The world is understood as a cycle or circle, not a hierarchy; each being has a role to play in maintaining balance.
Evidence for Animism and Shamanic Practice
Trees communicate: Modern science has discovered that forest trees share nutrients through fungal root networks, warn each other of pests, and recognize and feed their own offspring—something Ice Age people could intuitively sense.
Cave paintings as spiritual channels: Some paintings show animals being guided by bird-like figures, interpreted as the Mother Goddess in bird form, herding animal spirits from the spirit world back into ours.
Shamans dressed as animals: Many paintings show hybrid human-animal figures, which the professor interprets as shamans wearing animal costumes to communicate with the spirit world and with animals.
Care for the disabled as evidence of spiritual value: A dwarf’s skeleton from roughly 10,000 years ago shows he ate the same quality food as everyone else and received an elaborate burial, despite being unable to contribute much as a hunter. DNA and archaeological analysis confirm this was not an isolated case—Ice Age burials frequently show people with disabilities who were cared for and honored until death, suggesting they were valued as shamans with special access to the spirit world.
Symbols in Cave Paintings
A Canadian anthropologist, Genevieve von Petzinger, documented recurring geometric symbols (hands, spirals, quadrangles, circles, asterisks) across Ice Age cave sites worldwide.
Several interpretations exist for why symbols appear alongside images:
Visualizing ideas: Concepts like energy, life force, cycles, and balance cannot be drawn directly, so symbols stand in for them—meaning each painting is a mythology or story, not just a picture.
Language of the spirit world: Psychedelic plants may have induced visions of geometric patterns; the symbols could be attempts to reproduce what people saw when they believed they accessed the spirit world.
Sacred mystery: Symbols make the content mysterious, and mystery makes things sacred—just as childbirth was mysterious and therefore divine, elevating women’s status.
What Art and Religion Actually Do
Art in this context serves three functions:
It visualizes mythology—the community’s understanding of how the world works.

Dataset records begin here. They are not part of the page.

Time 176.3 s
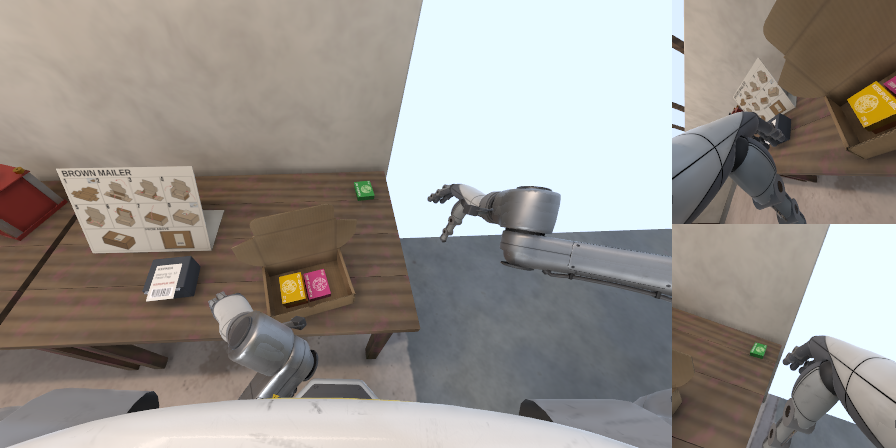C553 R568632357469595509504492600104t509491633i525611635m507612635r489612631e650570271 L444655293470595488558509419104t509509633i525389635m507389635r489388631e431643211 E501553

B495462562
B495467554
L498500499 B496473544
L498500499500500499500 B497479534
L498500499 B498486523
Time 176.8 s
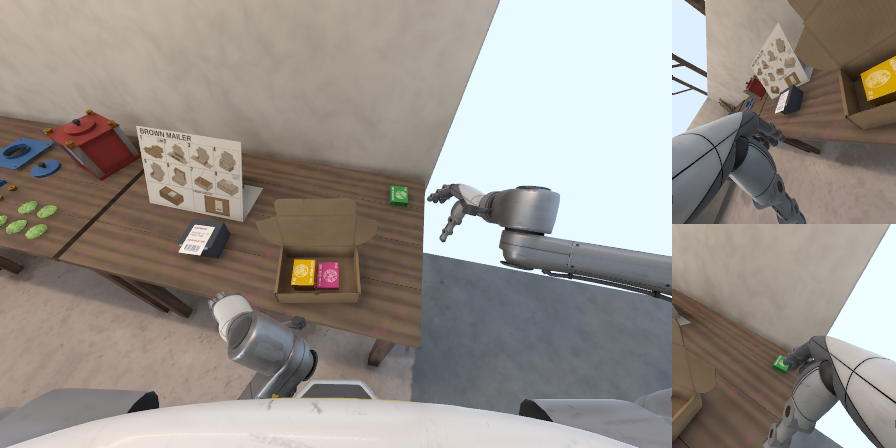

It reveals the underlying reality of soul or divinity behind the visible world.
It creates a shared memory, imagination, and language—which is what we call society.
Émile Durkheim, the founder of sociology, defined religion as “a system of ideas by which men imagine the society of which they are members”—religion is the collective consciousness that makes society possible.
Religion is therefore not separate from society; they are co-dependent. Without religion there is no society, and without society there is no religion. Religion is what allows humans to think collectively, imagine reality, and ultimately develop philosophy and science.
Monotheism vs. Animist Thinking
Today’s major monotheistic religions (Christianity, Islam, Judaism) are a recent innovation; Ice Age people would not have conceived of a single supreme deity or a power hierarchy.
Instead, they thought in terms of cycles and interconnection—like a river, not a pyramid. The Mother Goddess might give birth to our world, but other gods might give birth to other worlds; there is no ranking.
Things go wrong in this world when people defy the natural order—through incest, or by killing animals without performing the proper rituals to restore balance.
Humans as Religious Animals
The professor contrasts two dominant modern theories of human nature:
Economic animals (Marx): driven by the need for money and material success.
Biological animals (evolutionary biologists inspired by Darwin): driven by the desire to spread genes.
His argument is that humans are first and foremost religious animals—driven by the need to understand why we are here and to connect with others. Economics and biology matter, but they operate within a religious framework; when a religion no longer meets economic or biological needs, it must change or be abandoned.
The interplay of religion, economics, and biology is what drives human history—a theme that will be explored further in subsequent classes.